21 novembro 2011

(in) travessia do neo português reinventado e ainda velho



Só nos damos conta das escolhas erradas quando estas já estão consumadas. É o risco que se corre. No entanto, existem ponderações que tomam posse das nomeações que podemos levar a cabo. Nada é absoluto. Só me apraz dizer um ainda bem gigantesco. E assim a vida continuará sempre a causar-me espanto e vertigem.

O que é chato é a rapidez, que também provoca vertigens indelicadas, por sinal. A rapidez leva ao e de repente e já nem se sabe muito bem como separar a vertigem própria da vida (a qual agradeço aos deuses), da acritude que é de repente já não ter capacidade de tomar rédeas de coisas que também são indubitavelmente nossas. 

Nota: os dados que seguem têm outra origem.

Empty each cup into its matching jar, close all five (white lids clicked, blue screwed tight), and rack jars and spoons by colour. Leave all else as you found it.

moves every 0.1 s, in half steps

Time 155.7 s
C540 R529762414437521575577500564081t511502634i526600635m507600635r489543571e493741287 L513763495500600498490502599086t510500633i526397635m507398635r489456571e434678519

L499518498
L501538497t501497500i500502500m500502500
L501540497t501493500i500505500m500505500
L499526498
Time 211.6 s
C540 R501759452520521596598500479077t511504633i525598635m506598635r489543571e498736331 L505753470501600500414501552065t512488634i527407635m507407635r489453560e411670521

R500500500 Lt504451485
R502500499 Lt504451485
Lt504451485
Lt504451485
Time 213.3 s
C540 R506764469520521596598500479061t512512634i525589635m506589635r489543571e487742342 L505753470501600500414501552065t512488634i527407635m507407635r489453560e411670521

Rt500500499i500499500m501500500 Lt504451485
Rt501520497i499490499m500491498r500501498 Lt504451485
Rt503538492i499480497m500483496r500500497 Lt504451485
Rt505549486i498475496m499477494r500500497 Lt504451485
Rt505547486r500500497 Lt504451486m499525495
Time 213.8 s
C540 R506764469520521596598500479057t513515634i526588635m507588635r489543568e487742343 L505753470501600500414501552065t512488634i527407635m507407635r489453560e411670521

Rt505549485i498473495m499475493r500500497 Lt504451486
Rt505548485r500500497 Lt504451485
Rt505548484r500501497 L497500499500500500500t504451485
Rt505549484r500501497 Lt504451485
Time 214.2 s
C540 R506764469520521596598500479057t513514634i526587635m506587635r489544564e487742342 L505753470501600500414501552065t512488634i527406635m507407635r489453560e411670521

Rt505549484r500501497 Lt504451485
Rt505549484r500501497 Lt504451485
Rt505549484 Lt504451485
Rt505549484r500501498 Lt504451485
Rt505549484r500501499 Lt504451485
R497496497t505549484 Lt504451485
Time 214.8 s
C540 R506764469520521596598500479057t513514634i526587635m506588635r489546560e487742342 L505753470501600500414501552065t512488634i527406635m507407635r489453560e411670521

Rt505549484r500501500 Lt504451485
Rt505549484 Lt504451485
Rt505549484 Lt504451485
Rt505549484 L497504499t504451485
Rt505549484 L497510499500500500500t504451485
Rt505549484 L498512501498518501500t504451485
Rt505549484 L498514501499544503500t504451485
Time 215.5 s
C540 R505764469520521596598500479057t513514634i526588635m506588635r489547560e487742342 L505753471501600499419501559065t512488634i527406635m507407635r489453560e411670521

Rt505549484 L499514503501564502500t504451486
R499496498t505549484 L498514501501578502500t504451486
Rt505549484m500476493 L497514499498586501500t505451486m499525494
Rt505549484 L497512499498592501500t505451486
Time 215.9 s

Remédios, sejam eles de pôr debaixo da língua ou de injectar via intra-venosa, têm de ser tomados. Ou barcos que se apanham. Relembra-me a visita àquele estranho e fenomenal, até imperioso, jardim, de alguém que já se foi e que partilhava o epíteto do meu nome. Suspeita-se que era Maçom. Desci um poço espiriforme e havia dois caminhos, sombrios, mas apenas de luminosidade. Segui pela esquerda e eis que me deparo com uma representação de um quase quase rio – o Letes, o do esquecimento. Não dava para trespassar. Pelo menos eu não o fiz. Porque não era possível. E de resto, o outro trilho dá para a continuação do enigmático jardim, cheio de mistérios encantadores. 

Histórias, estórias e historietas à parte, o Letes será impossível de transpor e agora repetindo-me ainda bem. Dá para libar então o vislumbre de que existe um local de esquecimento perfeito, que está tão longe que é inalcançável. Essa ideia hoje soa-me bem, sabe-me a mel, está num nevoeiro quente. Reconfortante. Ilusão ou não, não me importa, não me interessa minimamente. É demasiadamente violento carregar fardos que não se adquiriram em lado nenhum. Sim, há sítios, internos, que se delineiam como lado nenhum. Não me agrada, não condiz com a cor com que pintei o meu tugúrio. 

O acaso de respirar, fundo (prerrogativa pessoal e intransponível) permite, muitas vezes, rasgar o meu nome ao meio. Constatações! Que hei-de eu fazer. Existo e ponto final.